Все так же ошарашенный Мераб опустил глаза. Увы, невидимый маг был прав: руки юноши мяли тонкий шелк чалмы и едва не разорвали его на сотню кусочков.

— Должно быть, — пробормотал Мераб, пытаясь надеть чалму, — мне еще долго придется привыкать ко всему этому… А уж поверю ли я в твои слова, невидимый советчик, мне и вовсе неведомо.

— Уже очень скоро, мой друг, тебе будет не до размышлений о таких пустяках. Ибо впереди тебя ждут решительные перемены, для тебя и твоих близких почетные.

— Перемены… — эхом повторил Мераб.

И Алим лишь длинно вздохнул: даже он был удивлен той оторопью, которая все не покидала юношу.

Свиток девятый

Влюбленный халиф _09.jpg

Крутобокий корабль и в самом деле входил в эти минуты в порт столицы прекрасной Джетрейи. Трюмы его были полны товаров, а каюты — купцов.

Неудивительно, что уже на следующий день базар, обычно нешумный и неторопливый, был полон разноголосого говора и обилен товарами, продавцами и покупателями.

Но кроме тех, кто жил торговлей, привез корабль из воистину далекого Альбиона и путешественников другого толка: когда стемнело, по сходням, стараясь не шуметь, вышла в порт дюжина солдат в теплом ромейском платье. Трижды обошли они вокруг порта, разбившись на группы, добрались до самого дворца и, соединившись, трижды обошли и дворцовые стены по кругу, и площадь перед главными воротами.

Шаги этих людей были не то чтобы вовсе не слышны, а просто заметны лишь тому, кто знал, к чему прислушиваться.

Итак, трижды обойдя вокруг дворца, солдаты вернулись в порт. Они поднялись на корабль и скрылись в тени высоких мачт. Дважды хлопнула дверь капитанской каюты.

— Прощай и ты, уважаемый Али-Аг-Бек…

Далекие звезды могли бы разглядеть, как спустился по сходням высокий, чуть сутулящийся человек, тот самый, что только что прощался с капитаном. Как вслед за ним ушли в порт еще двенадцать человек, вернее, теней в свете немеркнущих, но равнодушных светил.

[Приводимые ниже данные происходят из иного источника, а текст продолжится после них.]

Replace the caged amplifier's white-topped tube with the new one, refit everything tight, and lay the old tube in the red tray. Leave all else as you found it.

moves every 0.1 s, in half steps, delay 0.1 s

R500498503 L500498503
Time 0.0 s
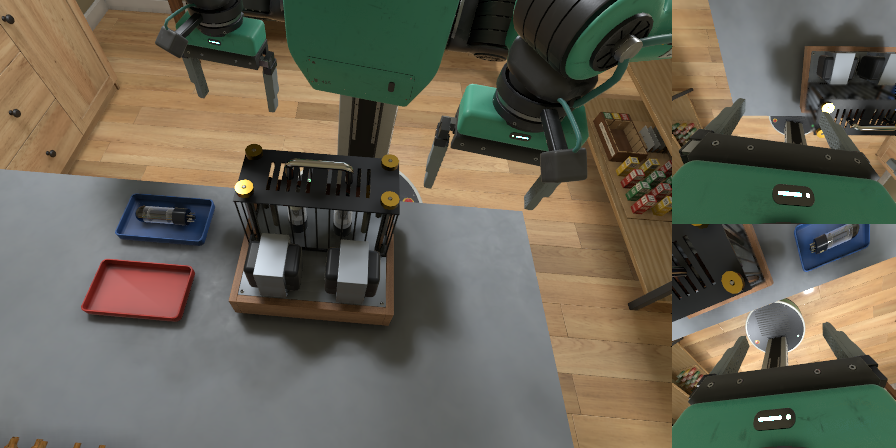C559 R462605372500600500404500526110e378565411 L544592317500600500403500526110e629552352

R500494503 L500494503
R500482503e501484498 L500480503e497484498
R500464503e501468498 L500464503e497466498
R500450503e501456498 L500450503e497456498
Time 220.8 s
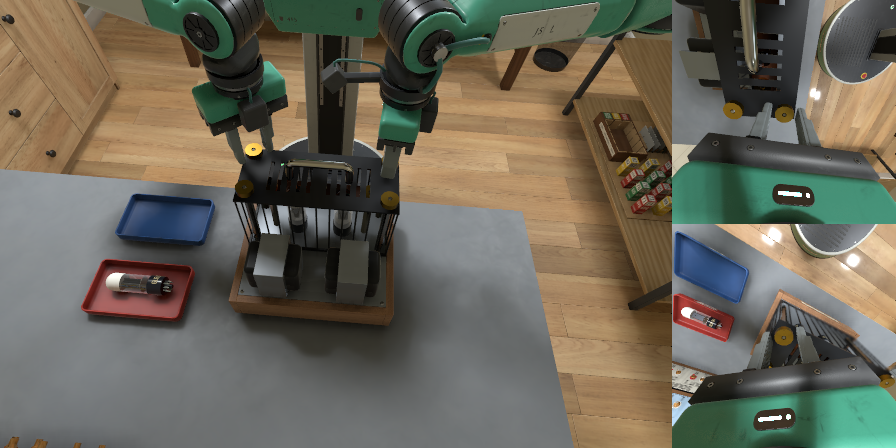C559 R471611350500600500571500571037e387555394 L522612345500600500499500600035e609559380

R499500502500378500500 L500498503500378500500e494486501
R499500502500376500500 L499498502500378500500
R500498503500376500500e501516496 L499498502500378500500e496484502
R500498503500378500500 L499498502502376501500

Вместе со звездами наблюдал за приездом этих более чем странных гостей и неспящий Алим. Он не был стражем, не следил за всем миром, дабы защитить своего освободителя от еще неведомых бед. Нет, он просто наслаждался дарованной свободой.

Быть может, даже неспящий и всевидящий маг не заметил бы странные преображения этих странно одетых и более чем странно ведущих себя людей, если бы процессия не остановилась у ворот дома визиря.

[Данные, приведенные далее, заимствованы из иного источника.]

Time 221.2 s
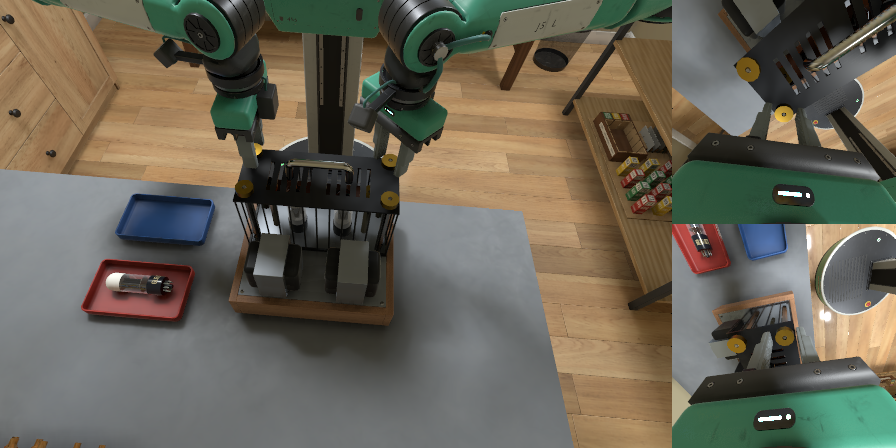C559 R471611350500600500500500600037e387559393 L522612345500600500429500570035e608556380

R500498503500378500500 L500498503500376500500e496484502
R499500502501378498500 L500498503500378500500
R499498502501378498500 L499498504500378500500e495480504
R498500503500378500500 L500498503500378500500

Высокий человек трижды постучал по отполированной до блеска медной пластине. И почти сразу створка ворот отошла в сторону.

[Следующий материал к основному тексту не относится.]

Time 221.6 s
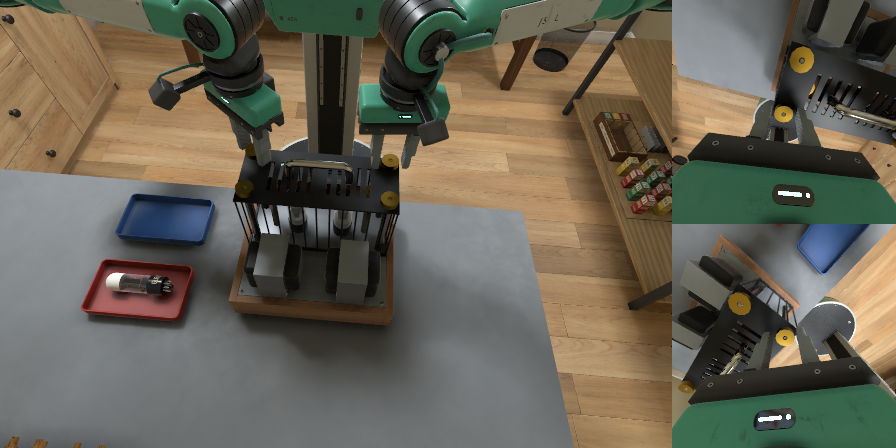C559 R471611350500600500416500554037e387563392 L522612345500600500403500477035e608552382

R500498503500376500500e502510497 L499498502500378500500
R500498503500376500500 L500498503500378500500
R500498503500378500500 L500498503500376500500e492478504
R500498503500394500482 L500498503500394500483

— Не кроется ли здесь какое-то злодейство… — пробормотал Алим. О, даже всевидящие маги порой ведут себя как пугливые поварята.

— Приветствую тебя, достойный и уважаемый Анвар!

— Да распрострет над твоей неверной головой Аллах всесильный и всевидящий свою длань, мой друг! — проговорил в ответ визирь, отец Мераба, пропуская перед собой высокого гостя.

«Неужели я стал свидетелем настоящего заговора?» — вновь задал себе вопрос Алим. Он старался уследить сразу за всем в весьма обширном доме визиря и потому пропустил самое начало повествования, которое уже начал полуночный гость достойного визиря.